Specializing Bash Programs

BrowserStack being a company that gives you Windows/Mac and real Android/iPhones remote access for web testing, we need to execute a lot of commands on our systems to get things done. Shell scripts are the easiest way to get this done until at one point you realize that bash is not really a language that you would want to debug your issues in.

Let us imagine a simple scenario:

  1. There is a machine A connected to machine B.
  2. Machine A needs to send some files and execute a couple of commands in Machine B and the most common way to do that is SCP-ing the files and executing bash commands over SSH. 1
  3. Some processing happens on machine A depending on the results of commands executed in machine B.
  4. Results of the above step decide what will be the next set of commands that need to be executed in machine B.
  5. Repeat from step 2, until no more commands are remaining to be executed.

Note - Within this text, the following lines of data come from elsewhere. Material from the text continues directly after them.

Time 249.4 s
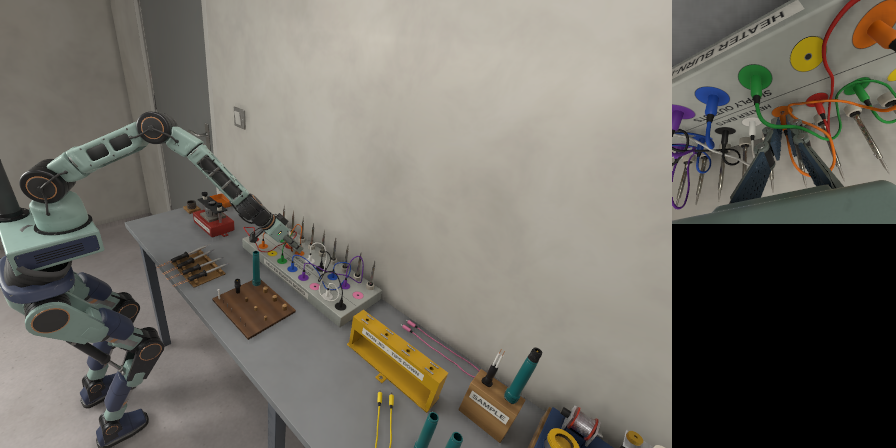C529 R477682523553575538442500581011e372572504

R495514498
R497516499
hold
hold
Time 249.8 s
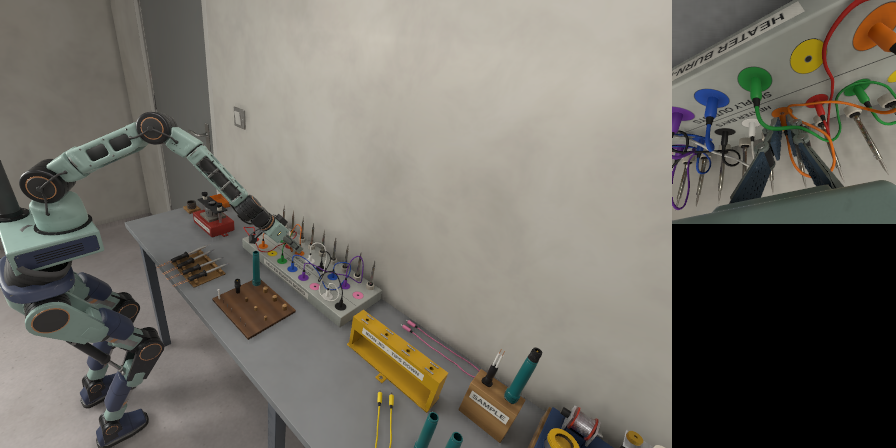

SSH and bash are both great tools. But, anybody who has used SSH a lot will recall random connection hang-ups, thus requiring retries. This brings an inherent degree of unreliability to our setup. In bash, everything you do (mostly) spawns a process and there are no first-class exceptions in the language. Both of these means there is a cost incurred on running time and on debuggability of the program. We didn’t want to move away from bash because of the restrictions of the environment we were running in and all we wanted to do was execute other commands on the system anyway.

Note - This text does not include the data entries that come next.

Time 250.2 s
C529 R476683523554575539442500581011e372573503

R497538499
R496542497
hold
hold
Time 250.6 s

It was because of this that we saw around higher running time of our scripts and a daily failure rate of around 3%. A large part of the higher running time was because of the repeated back and forth of SSH connection making and retries in-case that failed. 2 A large chunk of the failures were due to some intermediate SSH connection failing altogether (even after retries) causing all subsequent commands to fail. We thus concluded that the SSH daemon was hanging up in between causing the failures and our best shot would be to minimize the number of SSH calls that we do. This entails moving all of the computation done in machine A in step 3 to machine B along with all the necessary dependant files that are required for them to succeed.

Idea #1

The first idea was to reduce the multiple points at which the script could break due to so many SSH calls. The primary motivation was if we reduce the SSH calls we reduce our time spent in creating and destroying connections with a higher turnaround time considering retries due to intermediate failures. So we wrote a mega shell script that gets most of the work done once deployed inside machine B at one go. We had to send all the dependency files that the script requires to execute along with it as well. We bundled it all in a compressed tarball and deployed it in the machine B where it would be extracted and run directly inside. This reduced a large amount of the time we spent in making/retrying SSH connections.

Idea #2

This bit is my personal favourite. Few years ago, I had worked on a project that involved program specialization in JavaScript, and I saw this as an opportunity to use the same ideas here. If we put in a compile step that generates the bash script as an output we would be able to do so much more. The core idea is this - in the script there are some static arguments that remain the same through out the runtime, and some dynamic that change during the runtime. If we bake those constants directly in the script we will be saving some runtime costs by preventing them from being recomputed again. So a function on repeated execution would need to execute jq everytime to read a JSON file.

Thus we wrote a code generator in Ruby that generates the specialized target bash script reading a special config file tailored towards that specific session. Another area of improvement we got was proper exceptions with stack traces for free (something that I regularly miss in bash). Then whenever we ready the config file we create constants in the Ruby interpreter enviroment with Kernel.const_set. Thus if any value went missing the constant would not exist in the Ruby runtime itself and our script would automatically fail to generate the bash script. This would pin point us to exactly which value became nil in that session with proper stack traces leading better development experience with faster debug times.

Outcomes

We deployed both of these ideas combined on production. Our bash code generator generates all the program logic in bash after proper pre-processing. Then the generated huge bash script is bundled up along with all the file dependencies on the fly and the tarball is sent to the machine B for doing the actual processing. The benfits we reaped out of it were:

I am a big proponent of compile time errors rather than runtime exceptions and it was super interesting to get us a step closer to that for our bash scripts which are much more error prone. Apart from this, faster session times makes everybody happy!

  1. Another obvious way is to use some form of RPC, but we cannot do that due to some other limitations of the program execution environment. 

  2. SSH control sockets were an option to prevent that - but they also had high failure rates.